In 1953 Shibe Park was renamed Connie Mack Stadium. It played host to the All-Star Game in 1943 and 1952. The last game was played in Shibe Park / Connie Mack Stadium on October 1, 1970.

Ebbets Field in Brooklyn, New York stood for less than 47 years. During that short span it became very famous.

Ebbets Field was home to the Brooklyn Dodgers. One of the best features of the park was the fact that children could and would gather at the gate in right-center and watch the game in the gap under the gate.

Historically the field was important as well. Here are some interesting facts about Ebbets Field for all you sports trivia buffs.

On April 15, 1947 Jackie Robinson became the first black person to play Major League baseball in the 20th century. Also, the first televised game took place in Ebbets field on August 26, 1939 when the Dodgers played the Reds.

The last baseball game was played in Ebbets Field on September 24, 1957. Ebbets Field was demolished on February 23, 1960.

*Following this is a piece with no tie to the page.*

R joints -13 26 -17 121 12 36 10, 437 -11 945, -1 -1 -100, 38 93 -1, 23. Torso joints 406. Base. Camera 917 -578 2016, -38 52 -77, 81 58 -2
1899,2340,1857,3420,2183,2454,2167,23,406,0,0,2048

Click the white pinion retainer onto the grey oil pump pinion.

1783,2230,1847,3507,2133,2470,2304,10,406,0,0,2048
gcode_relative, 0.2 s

Yankee Stadium is home to the New York Yankees. Unlike Ebbets Field and Shibe Park, Yankee Stadium is still operational.

Going to Yankee Stadium is like taking a walk back through the history of baseball. Just past the left-center field wall stands plaques and monuments to some of the great players who have played in Yankee pinstripes. These are some of the biggest players in MLB history and they include: Babe Ruth, Lou Gehrig, Joe DiMaggio, Mickey Mantle, Thurmon Munson, and Yogi Berra.

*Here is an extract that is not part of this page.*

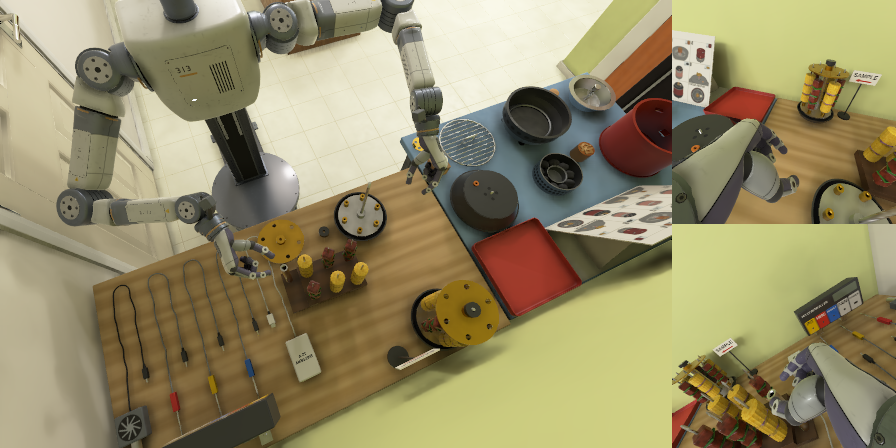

Yankee Stadium was built in 1923. It closed in 1973 and then reopened in 1976. Over the years it has undergone many renovations and additions.

Fenway Park is another ball park that is still being used. It is home to the Boston Red Sox. Fenway opened on April 20, 1912.

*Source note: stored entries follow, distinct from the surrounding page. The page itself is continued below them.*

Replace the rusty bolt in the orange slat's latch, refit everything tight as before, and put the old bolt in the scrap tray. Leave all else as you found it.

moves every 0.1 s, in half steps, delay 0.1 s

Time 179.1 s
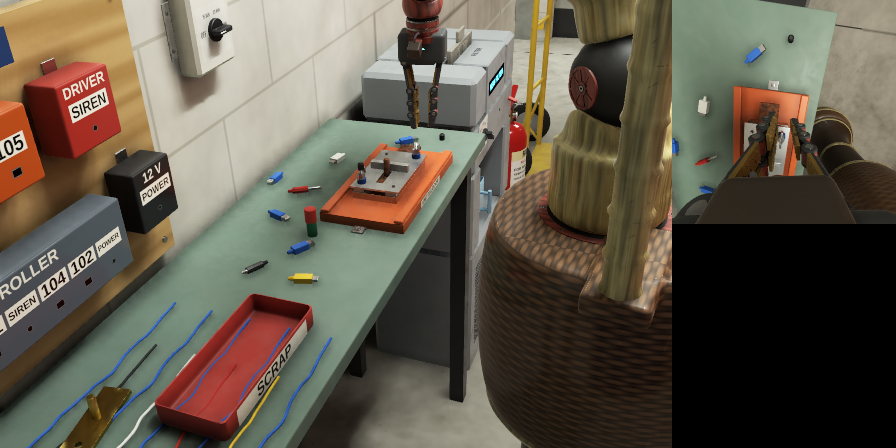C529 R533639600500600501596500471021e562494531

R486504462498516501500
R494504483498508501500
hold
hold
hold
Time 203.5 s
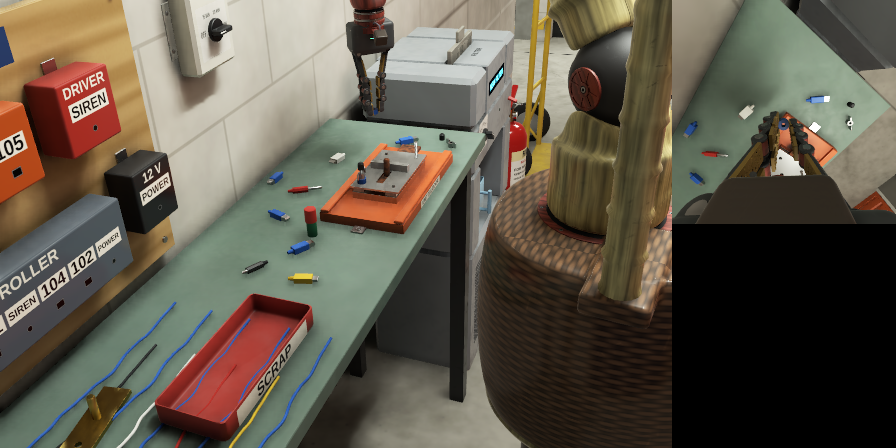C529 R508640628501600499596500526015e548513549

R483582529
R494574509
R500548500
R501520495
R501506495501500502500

Besides having many great players pass through Fenway (Carlton Fisk, Ted Williams, etc.), the best feature of the park is The Green Monster.

The Green Monster is a high green wall that sits out in left field. It is only just over 300 feet from home plate. The short porch is unique - there is no other wall like it in Major League Baseball.

Wrigley Field is home to the Chicago Cubs. It was opened on April 23, 1914 but the Cubs didn't play their first game there until 1916.

Wrigley Field preserved its historical persona and didn't install lights in the ball park until the late 1980s. The first official night game was played on August 9, 1988.

Some interesting sports trivia about Wrigley Field is that the lights were originally set to be installed in 1941, but Wrigley donated them to a local shipyard for help in the effort to win World War II.

Wrigley Field is easy to identify because of the ivy vines that grow on the outfield walls. These vines were planted in 1937.

Throughout the history of baseball there have been many great classic ball parks. Five of the best are Shibe Park, Ebbets Field, Yankee Stadium, Fenway Park, and Wrigley Field.